Of the 3.6 trillion won collected, 1.4 trillion won will go to financing regional governments, 1.2 trillion won will fund public health measures and another 1 trillion won will be included in national tax revenue.

Local anti-smoking groups welcomed the shrinkage in sales.

“A sales shrinkage of more than 20 percent is impossible with other anti-smoking policies,” said Seo Hong-gwan, the head of the Korean Association on Smoking or Health and a professor at the National Cancer Center. “But the government will have to push other non-price related policies to prove that its main goal isn’t just to increase tax revenue.”

Local anti-smoking groups have demanded legislation that would ban tobacco advertisements at convenience stores and tobacco sales at the duty-free stores in Jeju International Airport.

Last month, the government considered crossing off cigarettes from the list of items sold tax free at Jeju International Airport, arguing for the need to protect public health.

The move was vehemently protested by some Jeju residents, who claimed that because the ban was only for the Jeju airport, it unfairly targeted local smokers and was a clear ploy to increase tax revenue.

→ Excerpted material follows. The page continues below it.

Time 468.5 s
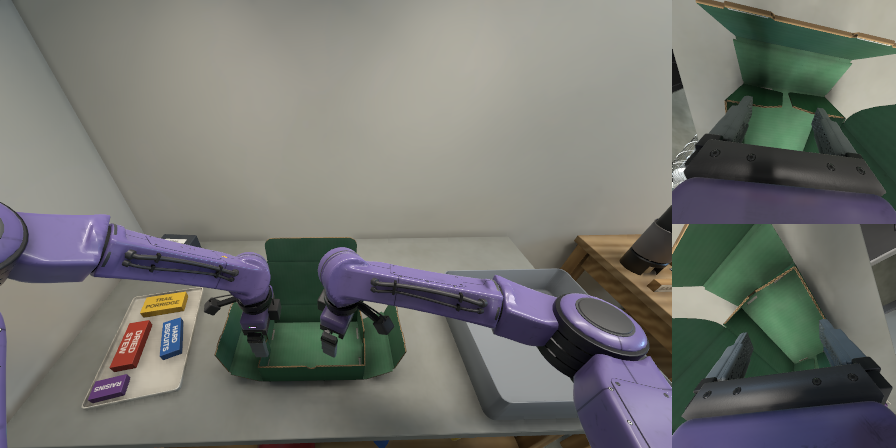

“Those Jeju duty-free stores, which were discussed in the ban, are solely for Korean citizens,” read a statement written Tuesday by I Love Smoking, the nation’s largest smokers’ rights group. “If tobacco is dropped from duty-free shops, smokers will have no choice but to keep buying from regular stores. It allows the government to increase tax revenue.

“Already, Korean citizens are allowed to buy a limited amount of tobacco at all kinds of duty-free stores,” the group emphasized. “It is unfair to ban the sales at Korean-only duty free stores, while still allowing sales at others,” the group said.

“If the government’s main concern is on public health, it should also ban tobacco sales at all duty-free stores in Korea, and even cross off alcohol from there,” it added.

The government currently has no plans to do so.